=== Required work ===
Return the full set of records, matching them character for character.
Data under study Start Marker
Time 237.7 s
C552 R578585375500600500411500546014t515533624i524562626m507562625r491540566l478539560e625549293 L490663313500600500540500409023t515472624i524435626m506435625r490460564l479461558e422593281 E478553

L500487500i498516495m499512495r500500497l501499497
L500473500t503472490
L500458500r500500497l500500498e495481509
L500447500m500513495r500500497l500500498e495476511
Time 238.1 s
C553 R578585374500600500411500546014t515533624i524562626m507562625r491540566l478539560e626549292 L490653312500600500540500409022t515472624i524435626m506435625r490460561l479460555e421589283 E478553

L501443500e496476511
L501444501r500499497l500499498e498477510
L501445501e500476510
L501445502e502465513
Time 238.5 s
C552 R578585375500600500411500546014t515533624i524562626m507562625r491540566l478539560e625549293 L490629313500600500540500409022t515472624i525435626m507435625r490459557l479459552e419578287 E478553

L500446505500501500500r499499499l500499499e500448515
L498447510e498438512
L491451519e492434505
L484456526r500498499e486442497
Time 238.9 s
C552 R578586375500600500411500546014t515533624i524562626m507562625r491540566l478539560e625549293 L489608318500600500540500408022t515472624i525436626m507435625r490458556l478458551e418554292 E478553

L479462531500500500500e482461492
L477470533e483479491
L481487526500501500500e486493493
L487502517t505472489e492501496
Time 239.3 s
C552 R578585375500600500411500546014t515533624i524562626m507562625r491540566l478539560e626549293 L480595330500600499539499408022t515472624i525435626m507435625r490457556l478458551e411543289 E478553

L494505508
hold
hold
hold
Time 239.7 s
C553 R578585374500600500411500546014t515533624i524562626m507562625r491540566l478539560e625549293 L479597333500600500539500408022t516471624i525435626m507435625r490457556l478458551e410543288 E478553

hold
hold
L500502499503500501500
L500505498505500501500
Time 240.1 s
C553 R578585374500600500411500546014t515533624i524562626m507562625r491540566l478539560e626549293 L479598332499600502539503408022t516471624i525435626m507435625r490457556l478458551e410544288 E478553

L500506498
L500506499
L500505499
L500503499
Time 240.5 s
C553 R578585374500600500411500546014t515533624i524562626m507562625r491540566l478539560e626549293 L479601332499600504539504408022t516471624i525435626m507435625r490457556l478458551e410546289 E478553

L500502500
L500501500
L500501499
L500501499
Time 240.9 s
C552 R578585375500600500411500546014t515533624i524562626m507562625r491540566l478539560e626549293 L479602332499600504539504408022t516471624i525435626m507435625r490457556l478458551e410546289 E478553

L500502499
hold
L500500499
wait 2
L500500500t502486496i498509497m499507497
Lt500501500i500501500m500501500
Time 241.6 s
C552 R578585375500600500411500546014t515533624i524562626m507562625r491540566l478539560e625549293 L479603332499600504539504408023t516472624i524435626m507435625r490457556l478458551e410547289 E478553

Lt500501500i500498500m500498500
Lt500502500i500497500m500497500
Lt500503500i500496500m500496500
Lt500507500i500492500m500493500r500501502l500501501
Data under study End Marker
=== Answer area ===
Time 237.7 s
C552 R578585375500600500411500546014t515533624i524562626m507562625r491540566l478539560e625549293 L490663313500600500540500409023t515472624i524435626m506435625r490460564l479461558e422593281 E478553

L500487500i498516495m499512495r500500497l501499497
L500473500t503472490
L500458500r500500497l500500498e495481509
L500447500m500513495r500500497l500500498e495476511
Time 238.1 s
C553 R578585374500600500411500546014t515533624i524562626m507562625r491540566l478539560e626549292 L490653312500600500540500409022t515472624i524435626m506435625r490460561l479460555e421589283 E478553

L501443500e496476511
L501444501r500499497l500499498e498477510
L501445501e500476510
L501445502e502465513
Time 238.5 s
C552 R578585375500600500411500546014t515533624i524562626m507562625r491540566l478539560e625549293 L490629313500600500540500409022t515472624i525435626m507435625r490459557l479459552e419578287 E478553

L500446505500501500500r499499499l500499499e500448515
L498447510e498438512
L491451519e492434505
L484456526r500498499e486442497
Time 238.9 s
C552 R578586375500600500411500546014t515533624i524562626m507562625r491540566l478539560e625549293 L489608318500600500540500408022t515472624i525436626m507435625r490458556l478458551e418554292 E478553

L479462531500500500500e482461492
L477470533e483479491
L481487526500501500500e486493493
L487502517t505472489e492501496
Time 239.3 s
C552 R578585375500600500411500546014t515533624i524562626m507562625r491540566l478539560e626549293 L480595330500600499539499408022t515472624i525435626m507435625r490457556l478458551e411543289 E478553

L494505508
hold
hold
hold
Time 239.7 s
C553 R578585374500600500411500546014t515533624i524562626m507562625r491540566l478539560e625549293 L479597333500600500539500408022t516471624i525435626m507435625r490457556l478458551e410543288 E478553

hold
hold
L500502499503500501500
L500505498505500501500
Time 240.1 s
C553 R578585374500600500411500546014t515533624i524562626m507562625r491540566l478539560e626549293 L479598332499600502539503408022t516471624i525435626m507435625r490457556l478458551e410544288 E478553

L500506498
L500506499
L500505499
L500503499
Time 240.5 s
C553 R578585374500600500411500546014t515533624i524562626m507562625r491540566l478539560e626549293 L479601332499600504539504408022t516471624i525435626m507435625r490457556l478458551e410546289 E478553

L500502500
L500501500
L500501499
L500501499
Time 240.9 s
C552 R578585375500600500411500546014t515533624i524562626m507562625r491540566l478539560e626549293 L479602332499600504539504408022t516471624i525435626m507435625r490457556l478458551e410546289 E478553

L500502499
hold
L500500499
wait 2
L500500500t502486496i498509497m499507497
Lt500501500i500501500m500501500
Time 241.6 s
C552 R578585375500600500411500546014t515533624i524562626m507562625r491540566l478539560e625549293 L479603332499600504539504408023t516472624i524435626m507435625r490457556l478458551e410547289 E478553

Lt500501500i500498500m500498500
Lt500502500i500497500m500497500
Lt500503500i500496500m500496500
Lt500507500i500492500m500493500r500501502l500501501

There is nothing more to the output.